"ぶっきらぼうで笑わない女神"の恋愛事情
引っ越すことを決めてから、少しずつ片付けを始めた。休日ということもあり、恭平も手伝ってくれるというので、マンション近くにあるお気に入りの定食屋で昼食を済ませ、ふたりで真琴のマンションへと歩いて戻っていると、行く手を遮るように女性が目の前に飛び出してきた。
フリルワンピースを纏い、人形のような可愛らしい女性だった。

立ち止まると、恭平が真琴を隠すように自分の後ろにまわしやる。

「お前が何故ここにいる」

「お兄さまが心配でついてきたの」

「お前……」

恭平の嫌悪感が背中からも伝わってくる。

「俺の視界に入るなと言っただろ」

「どうして?お兄さまはずっとそんな意地悪言わなかったじゃない。その人に何か弱みを握られているの?」

「弱み?何を言っているんだ」

「パパも凄く怒ってて、お兄さまのところには行っちゃダメだって言うし、お兄さまもパパも、その人から嫌がらせを受けているんでしょ。雪乃が守ってあげるから、一緒に帰りましょう」

「お前の思考はどうなっているんだよ」

「だって、ママが言っていたもの。
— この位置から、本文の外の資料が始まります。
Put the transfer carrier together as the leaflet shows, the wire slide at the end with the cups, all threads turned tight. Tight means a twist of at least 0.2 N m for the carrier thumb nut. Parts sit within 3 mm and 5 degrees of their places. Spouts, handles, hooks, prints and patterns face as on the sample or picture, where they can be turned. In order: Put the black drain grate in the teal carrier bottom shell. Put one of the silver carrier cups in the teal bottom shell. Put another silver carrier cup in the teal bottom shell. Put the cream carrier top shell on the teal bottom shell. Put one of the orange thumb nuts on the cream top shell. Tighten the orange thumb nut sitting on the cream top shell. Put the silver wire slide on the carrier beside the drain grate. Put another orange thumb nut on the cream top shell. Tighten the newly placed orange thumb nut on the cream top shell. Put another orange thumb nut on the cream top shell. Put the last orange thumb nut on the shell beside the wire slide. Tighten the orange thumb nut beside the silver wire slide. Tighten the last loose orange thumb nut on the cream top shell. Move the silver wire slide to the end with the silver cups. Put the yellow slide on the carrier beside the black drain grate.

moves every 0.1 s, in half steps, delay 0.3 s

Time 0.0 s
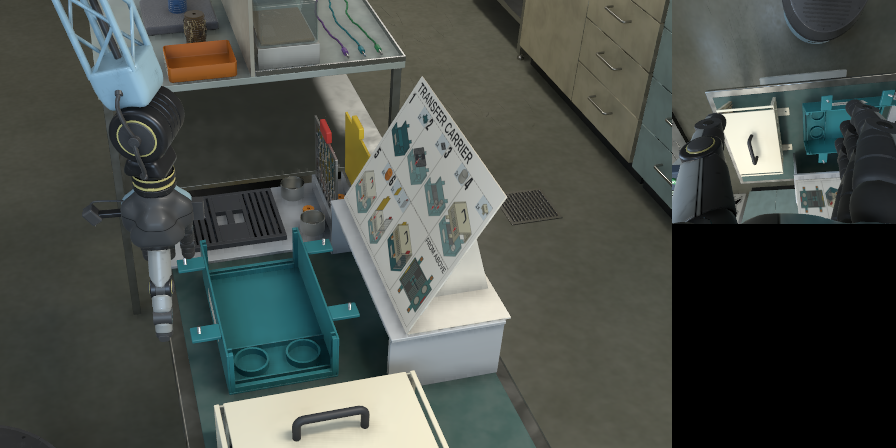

恭平さんはきっとその女に弱みを握られていて、雪乃を守るために仕方なく突き放しているだけだって」

恭平が大きく溜息を吐いた。

恭平の背後にいて、雪乃とやらの表情はよくわからないが、話の流れからすると、雪乃は完全に履き違えているようだ。恭平のことが好きすぎて、自分の都合のいいように解釈してしまっているのだろう。しかも、母親がそれに輪をかけている。相当癖のある人物だということが会わなくとも想像できる。真琴のマンションまで特定してしまっているし、とても厄介だ。

「ねぇ、あなた、お兄さまの後ろに隠れていないで出てきなさいよ。いつまでお兄さまを盾にするつもり?」

恭平の腕が真琴を守るように回される。